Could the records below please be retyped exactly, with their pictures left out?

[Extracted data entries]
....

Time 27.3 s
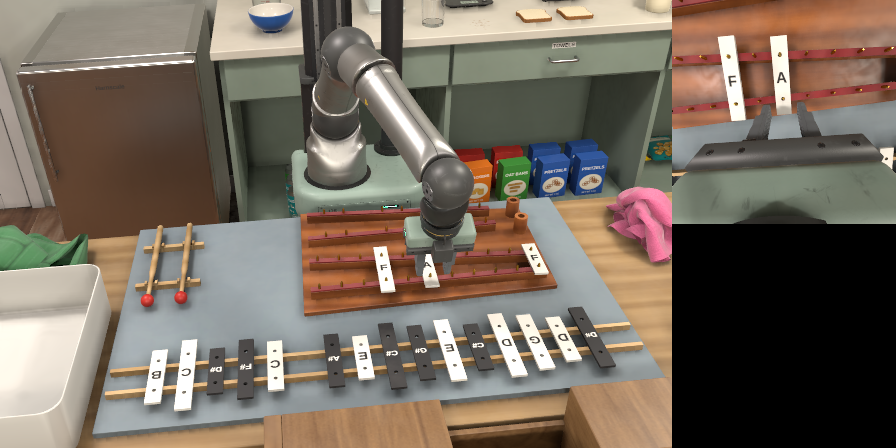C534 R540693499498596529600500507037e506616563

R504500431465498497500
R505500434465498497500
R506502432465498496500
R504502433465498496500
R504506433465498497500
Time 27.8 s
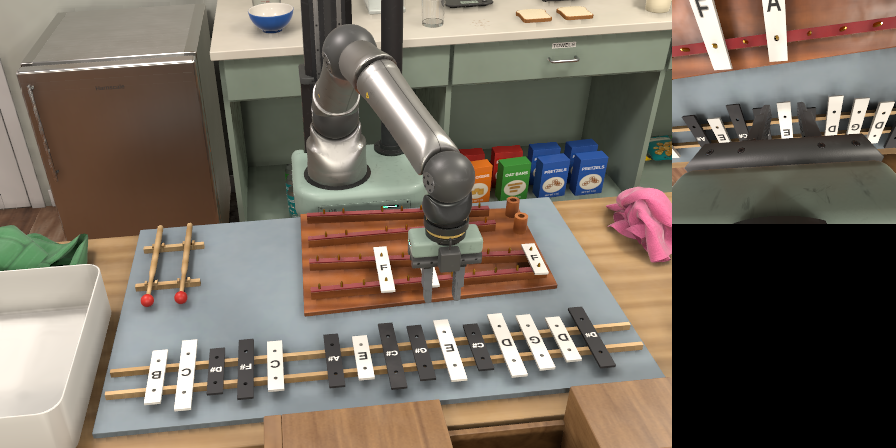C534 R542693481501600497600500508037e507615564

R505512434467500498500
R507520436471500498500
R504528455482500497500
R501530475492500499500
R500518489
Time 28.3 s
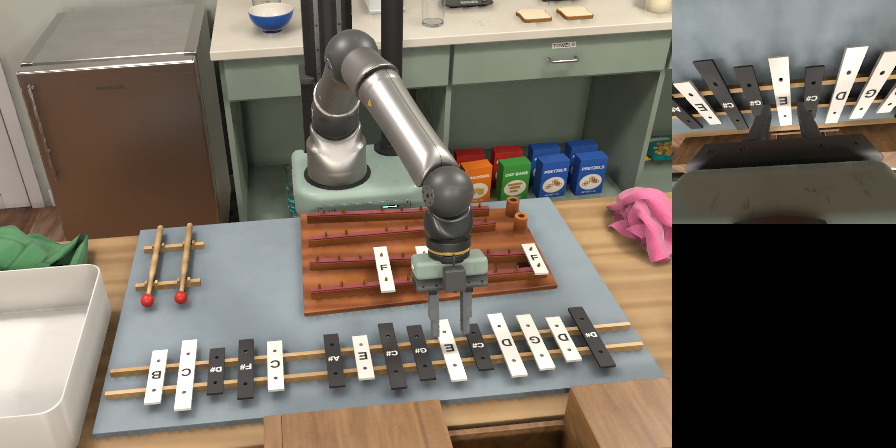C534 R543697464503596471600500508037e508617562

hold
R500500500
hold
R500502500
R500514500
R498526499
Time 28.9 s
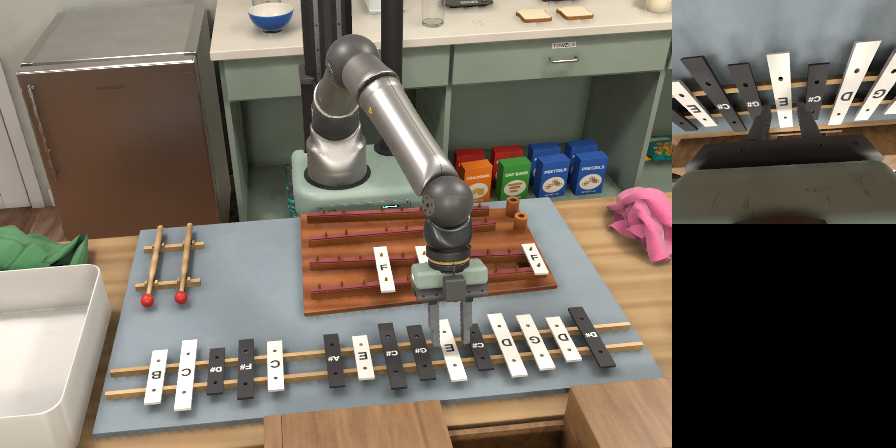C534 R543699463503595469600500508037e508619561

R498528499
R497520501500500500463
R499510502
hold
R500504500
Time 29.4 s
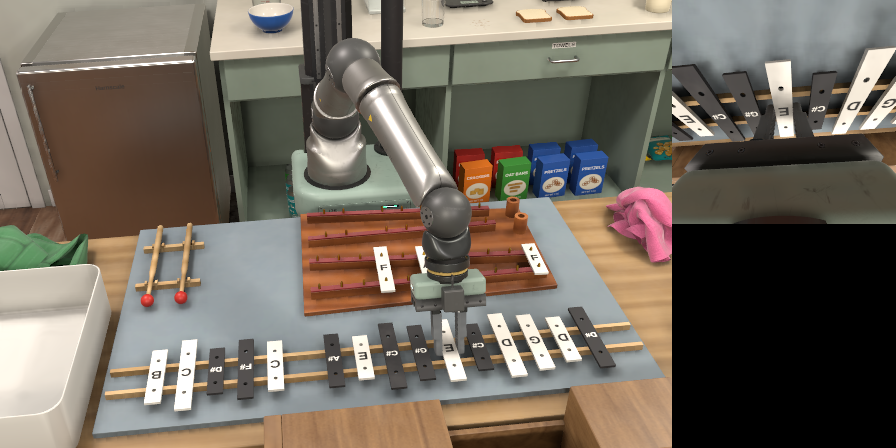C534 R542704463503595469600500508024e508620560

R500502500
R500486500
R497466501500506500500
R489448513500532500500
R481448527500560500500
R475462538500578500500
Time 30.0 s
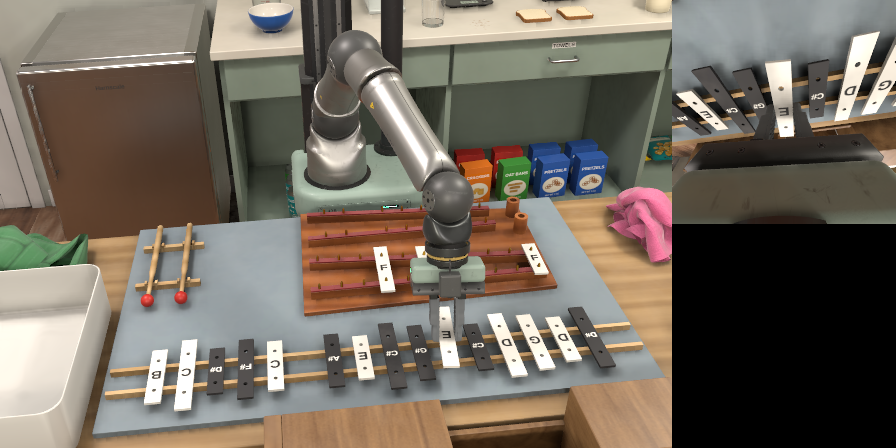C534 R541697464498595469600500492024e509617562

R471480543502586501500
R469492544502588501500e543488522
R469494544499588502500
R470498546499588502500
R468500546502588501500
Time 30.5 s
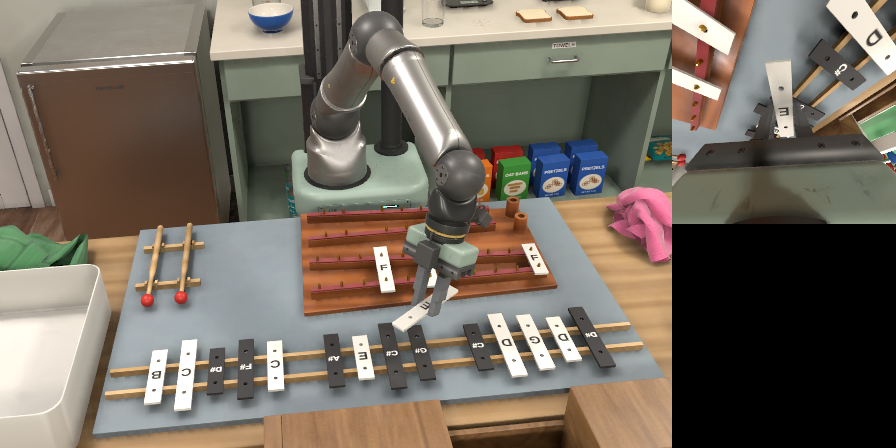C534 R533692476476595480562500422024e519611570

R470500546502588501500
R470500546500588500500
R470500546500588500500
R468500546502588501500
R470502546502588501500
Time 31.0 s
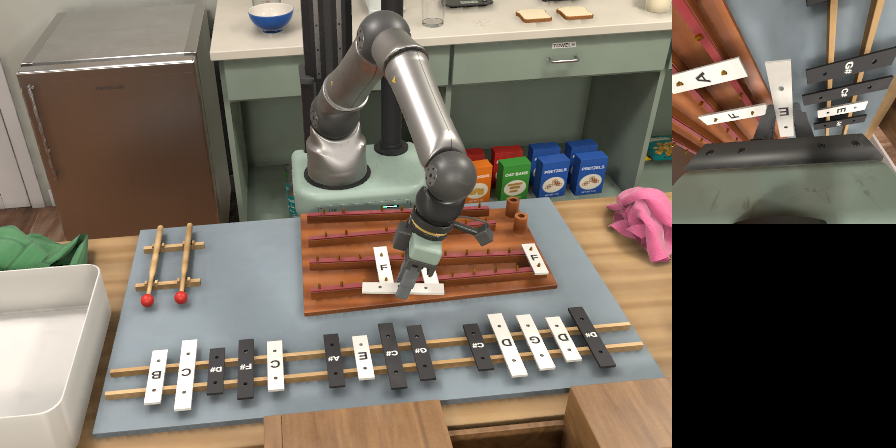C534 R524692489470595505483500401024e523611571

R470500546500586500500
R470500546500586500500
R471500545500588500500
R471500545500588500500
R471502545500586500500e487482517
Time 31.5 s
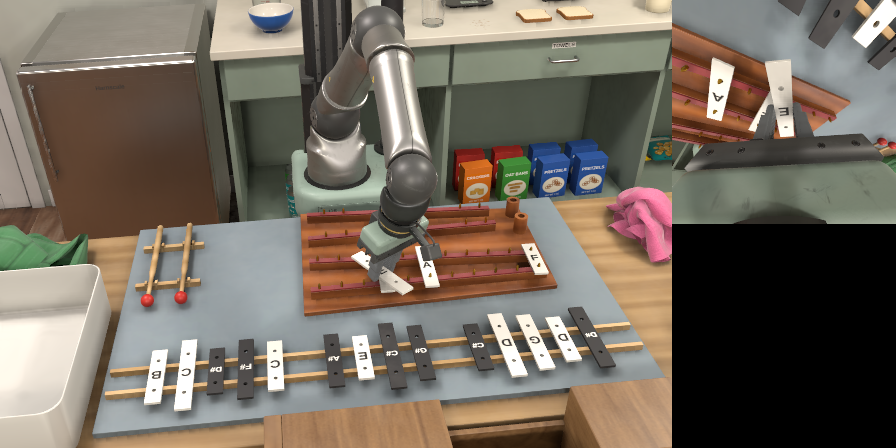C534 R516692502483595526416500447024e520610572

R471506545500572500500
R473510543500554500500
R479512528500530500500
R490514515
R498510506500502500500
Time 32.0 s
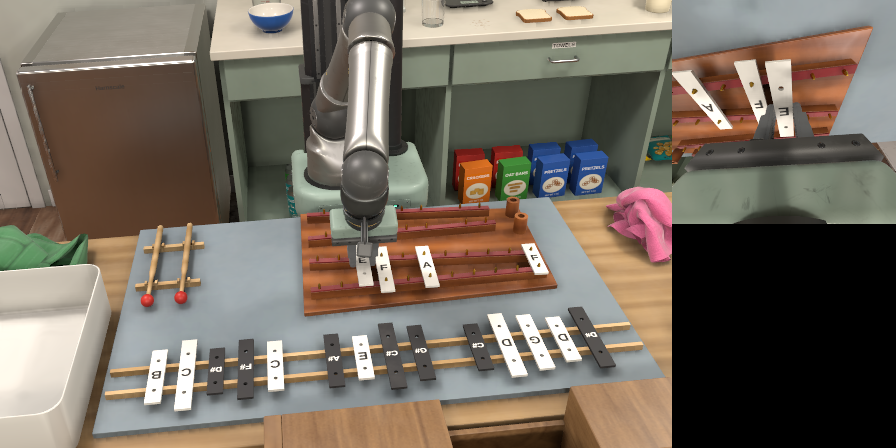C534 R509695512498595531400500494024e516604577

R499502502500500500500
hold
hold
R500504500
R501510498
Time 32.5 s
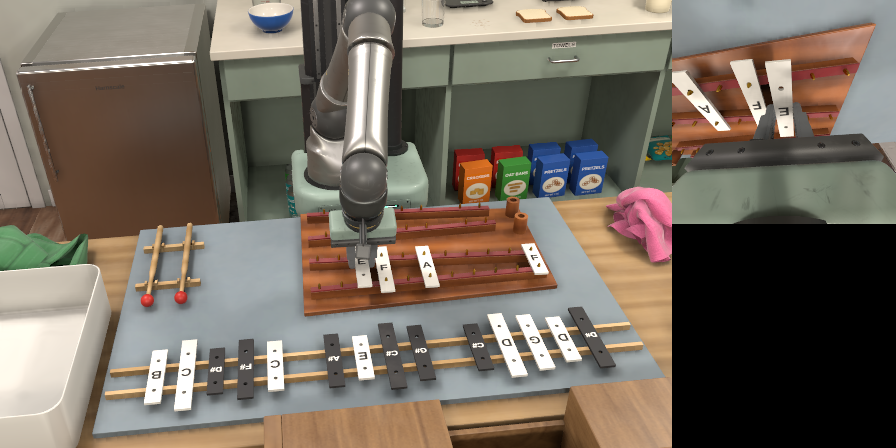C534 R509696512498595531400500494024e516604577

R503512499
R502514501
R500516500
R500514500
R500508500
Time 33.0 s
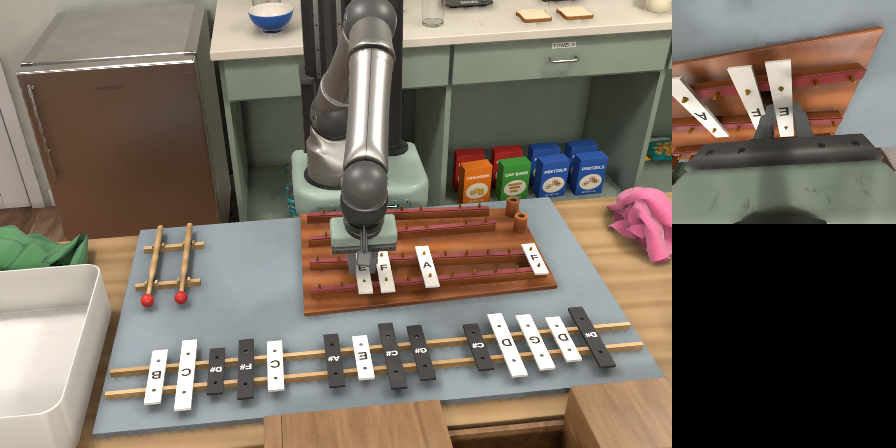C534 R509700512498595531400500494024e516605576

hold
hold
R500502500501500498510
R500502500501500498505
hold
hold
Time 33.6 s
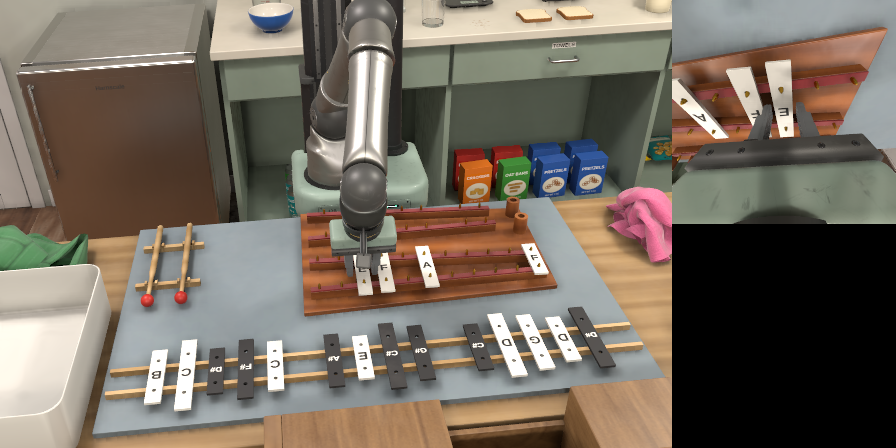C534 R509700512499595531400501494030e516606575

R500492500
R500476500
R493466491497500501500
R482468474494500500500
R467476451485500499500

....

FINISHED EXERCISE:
Time 27.3 s
C534 R540693499498596529600500507037e506616563

R504500431465498497500
R505500434465498497500
R506502432465498496500
R504502433465498496500
R504506433465498497500
Time 27.8 s
C534 R542693481501600497600500508037e507615564

R505512434467500498500
R507520436471500498500
R504528455482500497500
R501530475492500499500
R500518489
Time 28.3 s
C534 R543697464503596471600500508037e508617562

hold
R500500500
hold
R500502500
R500514500
R498526499
Time 28.9 s
C534 R543699463503595469600500508037e508619561

R498528499
R497520501500500500463
R499510502
hold
R500504500
Time 29.4 s
C534 R542704463503595469600500508024e508620560

R500502500
R500486500
R497466501500506500500
R489448513500532500500
R481448527500560500500
R475462538500578500500
Time 30.0 s
C534 R541697464498595469600500492024e509617562

R471480543502586501500
R469492544502588501500e543488522
R469494544499588502500
R470498546499588502500
R468500546502588501500
Time 30.5 s
C534 R533692476476595480562500422024e519611570

R470500546502588501500
R470500546500588500500
R470500546500588500500
R468500546502588501500
R470502546502588501500
Time 31.0 s
C534 R524692489470595505483500401024e523611571

R470500546500586500500
R470500546500586500500
R471500545500588500500
R471500545500588500500
R471502545500586500500e487482517
Time 31.5 s
C534 R516692502483595526416500447024e520610572

R471506545500572500500
R473510543500554500500
R479512528500530500500
R490514515
R498510506500502500500
Time 32.0 s
C534 R509695512498595531400500494024e516604577

R499502502500500500500
hold
hold
R500504500
R501510498
Time 32.5 s
C534 R509696512498595531400500494024e516604577

R503512499
R502514501
R500516500
R500514500
R500508500
Time 33.0 s
C534 R509700512498595531400500494024e516605576

hold
hold
R500502500501500498510
R500502500501500498505
hold
hold
Time 33.6 s
C534 R509700512499595531400501494030e516606575

R500492500
R500476500
R493466491497500501500
R482468474494500500500
R467476451485500499500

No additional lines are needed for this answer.